The Commonwealth War Graves Commission (CWGC) is responsible for maintaining the war graves of 1.7 million service personnel who died in the First and Second World Wars fighting for Commonwealth member states. Founded in 1917 (as the Imperial War Graves Commission), the commission has constructed 2,500 war cemeteries, and maintains individual graves at another 20,000 sites around the world.[183] The vast majority of the latter are civilian cemeteries in the United Kingdom. In 1998, the CWGC made the records of its buried available online to facilitate easier searching.[184]

Commonwealth war cemeteries often feature similar horticulture and architecture, with larger cemeteries being home to a Cross of Sacrifice and Stone of Remembrance. The CWGC is notable for marking the graves identically, regardless of the rank, country of origin, race, or religion of the buried.[184][note 1] It is funded by voluntary agreement by six Commonwealth members, in proportion to the nationality of the casualties in the graves maintained,[183] with 75% of the funding coming from the United Kingdom.[184]

Commonwealth of Learning

[edit]

The Commonwealth of Learning (COL) is an intergovernmental organisation created by the heads of government to encourage the development and sharing of open learning/distance education knowledge, resources and technologies. COL is helping developing nations improve access to quality education and training.[186]

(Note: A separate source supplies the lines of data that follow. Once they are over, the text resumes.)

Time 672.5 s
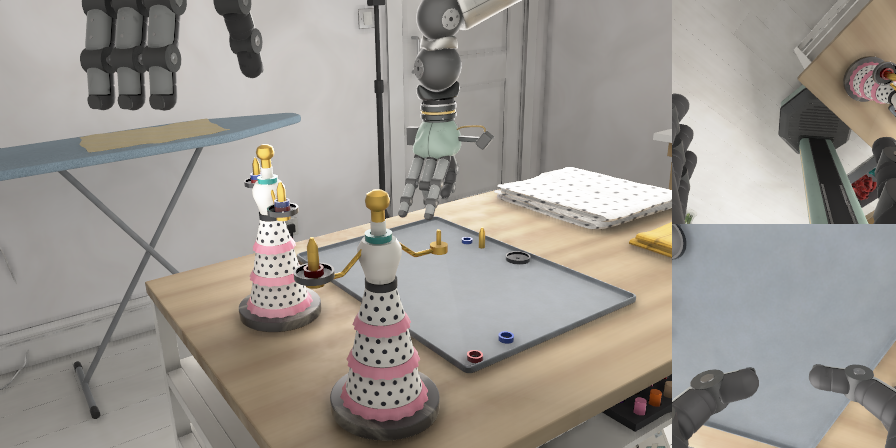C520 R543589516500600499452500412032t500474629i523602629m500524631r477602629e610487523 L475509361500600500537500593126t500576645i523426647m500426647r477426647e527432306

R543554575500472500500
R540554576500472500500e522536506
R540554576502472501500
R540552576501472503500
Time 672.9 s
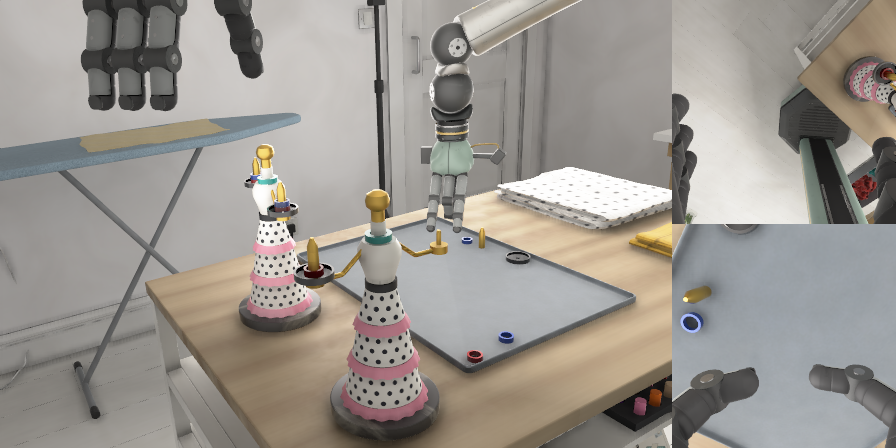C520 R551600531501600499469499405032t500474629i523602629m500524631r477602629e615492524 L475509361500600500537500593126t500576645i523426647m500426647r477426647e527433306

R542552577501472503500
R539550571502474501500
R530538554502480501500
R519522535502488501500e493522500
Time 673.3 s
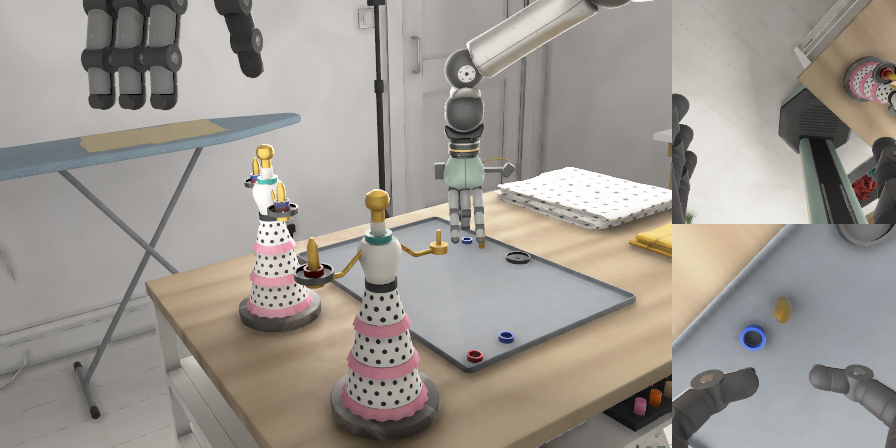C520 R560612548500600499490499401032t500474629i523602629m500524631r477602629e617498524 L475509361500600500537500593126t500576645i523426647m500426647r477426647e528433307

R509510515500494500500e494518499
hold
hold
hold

Commonwealth Local Government Forum

[edit]

The Commonwealth Local Government Forum (CLGF) is a global local government organisation, bringing together local authorities, their national associations and the ministries responsible for local government in the member countries of the Commonwealth. CLGF works with national and local governments to support the development of democratic values and good local governance and is the associated organisation officially recognised by Commonwealth Heads of Government as the representative body for local government in the Commonwealth.[187]

CLGF is unique in bringing together central, provincial and local spheres of government involved in local government policy and decision-making. CLGF members include local government associations, individual local authorities, ministries dealing with local government, and research and professional organisations who work with local government. Practitioner to practitioner support is at the core of CLGF's work across the Commonwealth and within the region, using CLGF's own members to support others both within and between regions. CLGF is a member of the Global Taskforce of Local and Regional Governments, the formal partner of the UN Major Group of Local Authorities.[188]

Culture

[edit]

Commonwealth countries share a common culture which includes the English language, sports, legal systems, education and government. These commonalities are the result of the Commonwealth's heritage, having developed out of the British Empire.[189][190] Symbols of the Commonwealth include the Commonwealth Flag and Commonwealth Day. Remembrance Day is commemorated across the Commonwealth.[191][192] Celebrations for Guy Fawkes Night take place in some Commonwealth countries.[193]

Sport

[edit]
Rwanda Cricket Stadium, Kigali, Rwanda. Commonwealth membership has been credited with popularising the game in the country, which was never in the British Empire.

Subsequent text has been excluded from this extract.